Countless devices over the world are connected by networks and communicated via network protocols. Just like common software, protocol implementations suffer from bugs, many of which only cause silent data corruption instead of crashes. Hence, existing automated bug-finding techniques focused on memory safety, such as fuzzing, can hardly detect them. In this work, we propose a static differential analysis called ParDiff to find protocol implementation bugs, especially those that hide in message parsers but do not cause crashes. Our key observation is that a network protocol often has multiple implementations and any semantic discrepancy between them may indicate bugs. However, different implementations are often written in disparate styles (e.g., using different data structures or written with different control structures), making it challenging to directly compare two implementations of even the same protocol.

To exploit this observation and effectively compare multiple protocol implementations, ParDiff (1) automatically extracts finite state machines representing protocol format specifications from programs, and (2) then leverages bisimulation and SMT solvers to find fine-grained, semantic inconsistencies between them.

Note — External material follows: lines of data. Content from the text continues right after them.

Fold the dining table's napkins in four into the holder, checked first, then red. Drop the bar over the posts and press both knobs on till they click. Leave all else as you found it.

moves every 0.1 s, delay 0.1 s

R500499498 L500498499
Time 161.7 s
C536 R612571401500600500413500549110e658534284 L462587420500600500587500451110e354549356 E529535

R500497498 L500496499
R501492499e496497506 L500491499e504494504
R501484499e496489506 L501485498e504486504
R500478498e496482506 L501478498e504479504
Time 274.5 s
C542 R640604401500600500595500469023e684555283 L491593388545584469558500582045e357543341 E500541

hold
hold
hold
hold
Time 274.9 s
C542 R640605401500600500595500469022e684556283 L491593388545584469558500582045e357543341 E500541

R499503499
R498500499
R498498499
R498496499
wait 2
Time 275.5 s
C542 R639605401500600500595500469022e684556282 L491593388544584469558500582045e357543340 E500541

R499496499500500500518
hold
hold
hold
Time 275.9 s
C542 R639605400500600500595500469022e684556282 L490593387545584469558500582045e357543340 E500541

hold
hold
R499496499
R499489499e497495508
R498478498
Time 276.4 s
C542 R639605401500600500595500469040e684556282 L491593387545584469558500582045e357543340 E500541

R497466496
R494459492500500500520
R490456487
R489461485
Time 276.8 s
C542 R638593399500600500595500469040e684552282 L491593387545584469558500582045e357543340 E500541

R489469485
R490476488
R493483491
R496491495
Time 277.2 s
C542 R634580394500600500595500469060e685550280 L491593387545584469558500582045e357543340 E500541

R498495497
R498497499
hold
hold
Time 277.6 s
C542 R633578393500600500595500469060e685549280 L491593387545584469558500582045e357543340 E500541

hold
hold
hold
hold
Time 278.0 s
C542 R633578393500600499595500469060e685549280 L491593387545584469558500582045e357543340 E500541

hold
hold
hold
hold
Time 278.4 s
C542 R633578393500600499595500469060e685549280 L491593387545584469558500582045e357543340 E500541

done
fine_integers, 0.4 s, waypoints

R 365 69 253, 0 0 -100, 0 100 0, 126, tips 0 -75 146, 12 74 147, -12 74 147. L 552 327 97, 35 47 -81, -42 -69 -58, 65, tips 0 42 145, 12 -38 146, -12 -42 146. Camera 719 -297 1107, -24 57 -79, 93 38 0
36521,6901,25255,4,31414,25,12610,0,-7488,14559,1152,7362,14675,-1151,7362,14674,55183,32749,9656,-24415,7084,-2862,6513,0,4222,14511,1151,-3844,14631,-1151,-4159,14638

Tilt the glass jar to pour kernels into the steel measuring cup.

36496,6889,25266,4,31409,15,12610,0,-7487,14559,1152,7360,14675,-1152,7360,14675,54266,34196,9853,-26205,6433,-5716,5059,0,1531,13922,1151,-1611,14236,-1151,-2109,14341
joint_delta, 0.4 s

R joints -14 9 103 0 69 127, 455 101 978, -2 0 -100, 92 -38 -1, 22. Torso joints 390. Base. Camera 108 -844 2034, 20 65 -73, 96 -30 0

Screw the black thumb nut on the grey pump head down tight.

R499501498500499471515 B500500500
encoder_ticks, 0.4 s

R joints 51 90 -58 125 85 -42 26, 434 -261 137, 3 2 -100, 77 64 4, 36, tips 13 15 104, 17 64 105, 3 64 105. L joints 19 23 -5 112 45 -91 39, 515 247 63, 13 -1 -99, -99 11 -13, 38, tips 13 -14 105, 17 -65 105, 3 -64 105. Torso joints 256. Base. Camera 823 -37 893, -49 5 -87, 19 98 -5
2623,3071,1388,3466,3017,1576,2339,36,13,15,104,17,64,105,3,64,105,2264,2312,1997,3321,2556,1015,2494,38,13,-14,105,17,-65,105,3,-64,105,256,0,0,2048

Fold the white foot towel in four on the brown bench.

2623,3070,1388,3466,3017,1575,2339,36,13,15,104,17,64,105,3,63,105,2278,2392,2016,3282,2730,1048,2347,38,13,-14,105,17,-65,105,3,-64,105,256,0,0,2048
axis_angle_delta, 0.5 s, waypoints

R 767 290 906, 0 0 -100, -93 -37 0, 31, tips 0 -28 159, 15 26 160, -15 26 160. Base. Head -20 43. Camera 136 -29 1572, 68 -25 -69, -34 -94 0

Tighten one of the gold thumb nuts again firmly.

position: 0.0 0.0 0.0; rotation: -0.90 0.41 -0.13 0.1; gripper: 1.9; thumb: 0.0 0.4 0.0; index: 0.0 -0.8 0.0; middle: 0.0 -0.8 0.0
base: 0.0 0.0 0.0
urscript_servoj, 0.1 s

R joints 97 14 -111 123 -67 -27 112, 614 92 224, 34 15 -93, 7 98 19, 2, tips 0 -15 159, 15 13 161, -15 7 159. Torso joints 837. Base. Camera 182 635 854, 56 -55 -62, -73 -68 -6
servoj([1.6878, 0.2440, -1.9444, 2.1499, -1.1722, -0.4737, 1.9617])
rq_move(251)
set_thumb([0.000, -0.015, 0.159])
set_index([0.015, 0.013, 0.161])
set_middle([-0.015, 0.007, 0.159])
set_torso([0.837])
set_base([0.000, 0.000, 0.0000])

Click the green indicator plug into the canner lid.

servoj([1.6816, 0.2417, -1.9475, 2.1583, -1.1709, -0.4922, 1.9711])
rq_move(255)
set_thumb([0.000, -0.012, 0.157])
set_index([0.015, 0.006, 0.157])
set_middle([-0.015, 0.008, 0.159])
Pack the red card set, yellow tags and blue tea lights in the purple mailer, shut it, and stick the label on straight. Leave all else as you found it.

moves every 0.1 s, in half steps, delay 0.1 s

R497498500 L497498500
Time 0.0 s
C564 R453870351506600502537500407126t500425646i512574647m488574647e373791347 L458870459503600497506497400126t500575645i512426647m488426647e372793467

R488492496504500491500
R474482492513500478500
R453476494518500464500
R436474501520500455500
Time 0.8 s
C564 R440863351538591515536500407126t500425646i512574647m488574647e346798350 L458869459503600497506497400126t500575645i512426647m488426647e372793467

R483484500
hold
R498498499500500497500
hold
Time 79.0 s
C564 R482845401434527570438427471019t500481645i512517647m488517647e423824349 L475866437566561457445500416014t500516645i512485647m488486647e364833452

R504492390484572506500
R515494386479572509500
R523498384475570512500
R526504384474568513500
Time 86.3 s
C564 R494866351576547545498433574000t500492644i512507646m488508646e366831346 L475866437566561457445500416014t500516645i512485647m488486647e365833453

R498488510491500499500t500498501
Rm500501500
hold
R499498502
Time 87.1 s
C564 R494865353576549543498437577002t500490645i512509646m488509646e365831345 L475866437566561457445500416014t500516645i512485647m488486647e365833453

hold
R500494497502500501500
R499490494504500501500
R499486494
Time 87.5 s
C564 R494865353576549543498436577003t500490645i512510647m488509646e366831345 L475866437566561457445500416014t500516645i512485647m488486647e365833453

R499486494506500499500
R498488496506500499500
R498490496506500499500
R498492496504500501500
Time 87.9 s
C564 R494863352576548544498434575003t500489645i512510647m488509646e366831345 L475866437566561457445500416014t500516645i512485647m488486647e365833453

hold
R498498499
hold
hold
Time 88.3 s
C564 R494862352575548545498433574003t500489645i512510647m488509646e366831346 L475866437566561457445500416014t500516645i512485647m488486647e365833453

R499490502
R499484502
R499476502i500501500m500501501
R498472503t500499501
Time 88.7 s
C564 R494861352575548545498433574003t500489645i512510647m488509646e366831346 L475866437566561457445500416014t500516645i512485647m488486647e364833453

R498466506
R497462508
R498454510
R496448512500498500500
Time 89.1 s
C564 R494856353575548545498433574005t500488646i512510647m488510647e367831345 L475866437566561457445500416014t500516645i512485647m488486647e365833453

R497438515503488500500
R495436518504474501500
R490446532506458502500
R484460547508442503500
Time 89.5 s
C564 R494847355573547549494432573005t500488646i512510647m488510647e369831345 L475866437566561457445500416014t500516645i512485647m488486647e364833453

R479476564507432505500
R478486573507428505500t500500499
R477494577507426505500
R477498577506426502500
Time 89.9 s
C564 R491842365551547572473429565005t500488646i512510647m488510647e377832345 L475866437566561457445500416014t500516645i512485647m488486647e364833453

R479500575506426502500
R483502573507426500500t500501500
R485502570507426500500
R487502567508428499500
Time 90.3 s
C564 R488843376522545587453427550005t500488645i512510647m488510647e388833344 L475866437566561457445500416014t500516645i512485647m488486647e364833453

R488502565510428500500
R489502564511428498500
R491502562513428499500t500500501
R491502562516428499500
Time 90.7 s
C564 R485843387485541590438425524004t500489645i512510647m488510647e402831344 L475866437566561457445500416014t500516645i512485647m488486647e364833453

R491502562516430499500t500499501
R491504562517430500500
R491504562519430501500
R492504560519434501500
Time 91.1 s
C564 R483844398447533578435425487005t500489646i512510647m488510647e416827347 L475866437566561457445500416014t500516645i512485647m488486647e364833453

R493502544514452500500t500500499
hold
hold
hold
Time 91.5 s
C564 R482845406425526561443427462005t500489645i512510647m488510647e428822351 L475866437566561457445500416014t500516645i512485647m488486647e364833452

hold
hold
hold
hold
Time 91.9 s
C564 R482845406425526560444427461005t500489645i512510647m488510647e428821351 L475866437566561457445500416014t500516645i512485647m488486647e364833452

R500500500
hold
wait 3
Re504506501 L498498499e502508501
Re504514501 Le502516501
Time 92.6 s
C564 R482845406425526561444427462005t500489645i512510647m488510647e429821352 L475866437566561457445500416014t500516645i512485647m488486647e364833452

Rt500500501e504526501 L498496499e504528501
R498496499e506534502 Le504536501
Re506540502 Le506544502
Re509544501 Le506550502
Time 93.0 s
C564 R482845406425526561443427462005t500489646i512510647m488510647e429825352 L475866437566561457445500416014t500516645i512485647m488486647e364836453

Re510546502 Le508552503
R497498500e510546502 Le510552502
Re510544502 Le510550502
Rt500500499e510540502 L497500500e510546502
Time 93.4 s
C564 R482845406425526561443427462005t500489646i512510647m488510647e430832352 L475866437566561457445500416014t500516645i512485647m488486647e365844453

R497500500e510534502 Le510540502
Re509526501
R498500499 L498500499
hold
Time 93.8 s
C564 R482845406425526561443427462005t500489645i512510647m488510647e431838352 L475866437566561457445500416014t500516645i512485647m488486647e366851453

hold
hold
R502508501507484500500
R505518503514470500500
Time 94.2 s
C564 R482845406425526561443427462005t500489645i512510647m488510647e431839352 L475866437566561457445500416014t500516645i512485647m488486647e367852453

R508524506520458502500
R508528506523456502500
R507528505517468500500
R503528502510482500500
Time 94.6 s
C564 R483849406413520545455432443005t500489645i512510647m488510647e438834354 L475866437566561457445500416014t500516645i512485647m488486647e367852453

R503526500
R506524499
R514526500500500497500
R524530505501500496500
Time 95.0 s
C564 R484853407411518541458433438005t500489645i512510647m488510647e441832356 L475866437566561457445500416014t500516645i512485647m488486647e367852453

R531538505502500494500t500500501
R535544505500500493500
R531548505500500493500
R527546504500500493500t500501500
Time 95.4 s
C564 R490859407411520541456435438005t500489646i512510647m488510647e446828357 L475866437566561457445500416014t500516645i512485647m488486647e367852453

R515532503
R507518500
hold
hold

We have extensively evaluated our approach using 14 network protocols, each with two different implementations. The results show that ParDiff exhibits higher precision in discovering bugs in protocol parsers compared to both differential symbolic execution and differential fuzzing tools. To date, we have detected 41 logical bugs with 25 confirmed by developers. The baseline DPIFuzz can only detect 3 of them in the same time budget and can only detect 25 of them even with 720× time cost.